Aux portes de l’Australie : les forces en présence

Au printemps 1942, l’Empire japonais atteint la limite maximale de son extension territoriale dans le Pacifique. Depuis décembre 1941, une succession de victoires a balayé les Français, les Britanniques, les Néerlandais, et met les Américains sur la défensive dans un espace maritime immense. Les Japonais sont désormais aux portes de l’Australie, le dernier grand allié régional de Washington. Pour le Japon, la bataille qui s’ouvre au début du mois de mai 1942 a pour objectif d’isoler l’Australie tout en consolidant la pointe méridionale de son expansion par la prise de deux sites portuaires d’importance : Port-Moresby en Nouvelle-Guinée et Tulagu dans l’archipel des Salomon.

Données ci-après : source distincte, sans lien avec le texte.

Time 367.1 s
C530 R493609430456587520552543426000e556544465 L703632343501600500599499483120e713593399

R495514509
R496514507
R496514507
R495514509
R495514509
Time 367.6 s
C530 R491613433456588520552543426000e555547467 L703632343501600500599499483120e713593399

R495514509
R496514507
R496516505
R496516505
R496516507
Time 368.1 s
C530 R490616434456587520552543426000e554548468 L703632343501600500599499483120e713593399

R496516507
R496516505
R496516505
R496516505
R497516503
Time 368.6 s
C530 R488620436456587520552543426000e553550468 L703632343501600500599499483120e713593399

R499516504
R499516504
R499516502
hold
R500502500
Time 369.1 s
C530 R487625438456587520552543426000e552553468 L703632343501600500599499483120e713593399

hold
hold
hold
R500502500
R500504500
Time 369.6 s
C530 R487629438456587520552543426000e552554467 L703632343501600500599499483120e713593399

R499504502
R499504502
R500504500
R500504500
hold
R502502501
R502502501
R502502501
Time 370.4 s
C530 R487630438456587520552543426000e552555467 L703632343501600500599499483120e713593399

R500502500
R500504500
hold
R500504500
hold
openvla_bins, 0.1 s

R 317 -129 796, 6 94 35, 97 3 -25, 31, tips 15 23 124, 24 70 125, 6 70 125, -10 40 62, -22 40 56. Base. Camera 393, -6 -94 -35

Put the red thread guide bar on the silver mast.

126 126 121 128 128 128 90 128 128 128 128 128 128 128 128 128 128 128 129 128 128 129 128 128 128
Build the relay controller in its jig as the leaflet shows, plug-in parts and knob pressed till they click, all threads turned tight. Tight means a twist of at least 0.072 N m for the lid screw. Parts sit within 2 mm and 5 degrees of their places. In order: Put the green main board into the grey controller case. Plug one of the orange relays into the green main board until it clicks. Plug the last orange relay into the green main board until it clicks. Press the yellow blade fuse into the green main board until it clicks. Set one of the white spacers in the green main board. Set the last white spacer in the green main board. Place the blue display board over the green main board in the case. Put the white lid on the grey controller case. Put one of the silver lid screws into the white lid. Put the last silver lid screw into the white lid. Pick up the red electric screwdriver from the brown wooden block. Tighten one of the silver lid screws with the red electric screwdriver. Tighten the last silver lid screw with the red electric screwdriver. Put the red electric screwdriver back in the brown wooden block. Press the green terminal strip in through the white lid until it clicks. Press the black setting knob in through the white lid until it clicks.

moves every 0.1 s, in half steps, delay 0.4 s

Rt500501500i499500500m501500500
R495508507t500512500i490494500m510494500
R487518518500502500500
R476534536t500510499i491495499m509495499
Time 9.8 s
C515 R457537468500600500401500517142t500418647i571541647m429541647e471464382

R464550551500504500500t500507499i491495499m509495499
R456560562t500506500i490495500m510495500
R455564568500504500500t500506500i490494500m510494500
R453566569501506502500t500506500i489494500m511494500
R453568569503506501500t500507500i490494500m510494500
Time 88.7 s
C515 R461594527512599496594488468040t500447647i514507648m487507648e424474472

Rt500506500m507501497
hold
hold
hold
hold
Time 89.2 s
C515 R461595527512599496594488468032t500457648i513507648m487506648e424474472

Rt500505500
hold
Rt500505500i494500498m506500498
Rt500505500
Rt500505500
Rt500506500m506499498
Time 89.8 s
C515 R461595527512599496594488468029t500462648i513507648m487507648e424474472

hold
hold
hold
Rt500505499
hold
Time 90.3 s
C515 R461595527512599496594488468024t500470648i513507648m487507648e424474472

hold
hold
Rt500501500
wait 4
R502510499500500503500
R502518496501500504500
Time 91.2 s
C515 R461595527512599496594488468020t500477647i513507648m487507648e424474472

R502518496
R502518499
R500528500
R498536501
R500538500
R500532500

Deux forces d’invasion sont ainsi mises sur pied dont la protection est assurée par une flotte articulée autour de 3 porte-avions : le Shokaku, le Zuikaku et le Shoho. Les deux premiers sont des porte-avions modernes de la même classe (32 000 tonnes). Le Shoho est, quant à lui, un bâtiment hybride conçu entre le pétrolier et le ravitailleur de sous-marins, et engagé dans la bataille comme porte-avions léger (14 200 tonnes). Conduite par le Vice-amiral Shigeyoshi INOUE, l’opération reçoit pour nom de code "Mo".

 

Le porte-avions léger Shoho (14 200 tonnes) sera coulé le 7 mai 1942

 

Ayant réussi à déterminer les objectifs de l’ennemi, les Américains anticipèrent l’offensive japonaise en envoyant, fin avril, 2 porte-avions dans la Mer de Corail : le USS Yorktown CV-5 et USS Lexington CV-2, tous deux placés sous le commandement du Contre-amiral Frank J. FLETCHER. Les USS Hornet et Enterprise ayant participé au raid du Lieutenant-colonel James H. DOOLITTLE sur Tokyo, ils devaient rejoindre la base de Pearl Harbor pour se ravitailler et ne purent participer à la bataille. L’US Navy n’engageait donc que 50% de ses porte-avions dans la Mer de Corail.

Trouver les porte-avions adverses

Si le 3 mai, la première force d’invasion japonaise parvint à prendre pied sur l’île de Tulagu, la bataille tourna d’emblée en une recherche des porte-avions ennemis. Pour les Américains, ces derniers étaient le moyen de détruire les flottes de débarquement qui approchaient de Tulagu et de Port-Moresby. À l’inverse pour les Japonais, la destruction des porte-avions américains sécuriserait les forces d’invasion tout en affaiblissant sensiblement la défense de l’Australie, quand bien même des bombardiers B-17 pouvaient encore frapper à partir des bases australiennes. Confirmer la présence des porte-avions ennemis (surtout pour les Japonais qui étaient moins bien renseignés), en déterminer le nombre, les localiser pour pouvoir ensuite les attaquer, tels étaient les objectifs tactiques de la bataille qui s’engagea à partir du 4 mai.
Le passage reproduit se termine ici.